Washington - AFP
The US economy generated 209,000 new jobs in July, down from June but maintaining a solid 200,000-plus monthly streak since February, the Commerce Department said Friday.
The unemployment rate rose by 0.1 points to 6.2 percent, but it remained near its lowest level in nearly six years and well down from 7.9 percent at the start of 2013.
It was the first time since 1997 that the economy had added more than 200,000 jobs a month for six months straight.
New jobs were well-spread between the construction, manufacturing, professional service and retail sectors, and got a boost as well from 11,000 new jobs in the government sector.
Nevertheless, the number of unemployed rose by nearly 200,000 to 9.67 million, in part because of the constant increase in the number of working-age Americans, as well as a return to the labor force by tens of thousands of people who had dropped out and were not previously counted as unemployed.
Harm Bandholz of UniCredit pointed out that the return of dropouts has added more than a half-million people to the labor force over the past six months.
"This is fundamentally a very positive development, even as it puts some upward pressure on the official jobless rate," he said.
- 'Clearly getting stronger' -
President Barack Obama lauded the report as another sign that the economy is "clearly getting stronger."

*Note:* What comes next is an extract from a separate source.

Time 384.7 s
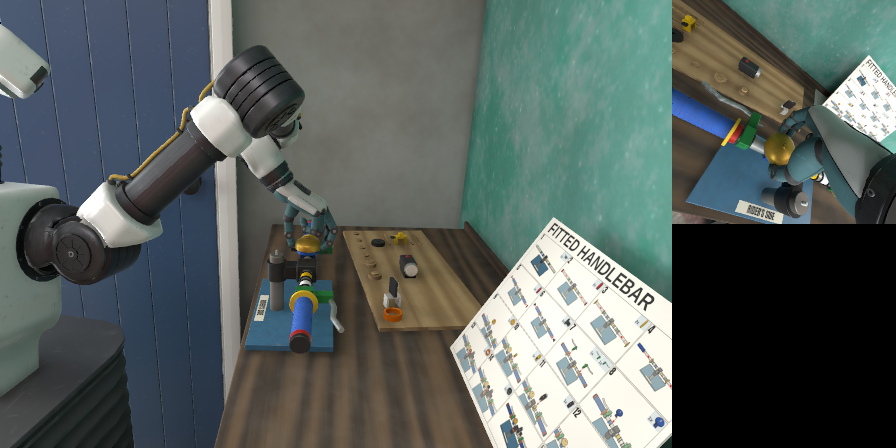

"Companies are investing, consumers are spending. American manufacturing, energy, technology, autos, all are booming," he said.
But he complained that Congress, led by his Republican opponents, has stymied attempts to build on the recovery by obstructing measures to favor job growth and higher incomes.
"There are steps we could be taking that would result in more job growth, higher wages, higher incomes, more relief for middle class families," he said.
Despite the gains, the July jobs data showed continued weaknesses that underscored Obama's call for more support for the economy.
Average weekly earnings ticked up only slightly, suggesting, as the Federal Reserve said Wednesday, that there is still slack in the labor market despite the steady gains in job creation.
The rate of participation in the labor force was 62.9 percent, nearly the lowest in decades; the number of long-term unemployed, a particular worry for policy-makers, ticked up to 3.2 million; and the number of people working part-time because they could not find full-time jobs was flat at 7.5 million.
Those numbers are important as economists and policy makers debate whether the economy is accelerating and inflation is picking up, which would mandate tighter monetary policy from the Federal Reserve.
On Wednesday official data showed the economy grew a fast-paced 4.0 percent in the second quarter. But that was mainly a rebound from the 2.1 percent contraction of the first quarter, and economists expect the economy is already decelerating from the second-quarter pace.
The policy debate has focused on the question of whether the labor market is tightening, which would add to inflation.
"We can debate measures of slack all day. But the fact is, there's basically no inflation or wage pressure," University of Michigan economist Justin Wolfers said in a tweet.
Economist Chris Williamson of Markit said he expects, in fact, the job creation numbers to slow.
"With companies reporting growing uncertainties to the business outlook, it's perhaps not surprising that the rate of job creation is showing sign of cooling and could continue to ease in coming months."
US markets, on edge for any sign of inflationary pressures, reacted modestly to the new data. Stocks slipped further after Thursday's 2 percent losses, with the S&P 500 down 0.2 percent in late trade.
The dollar, which had steadily climbed against the euro over the past two weeks, slipped to $1.3424 per euro.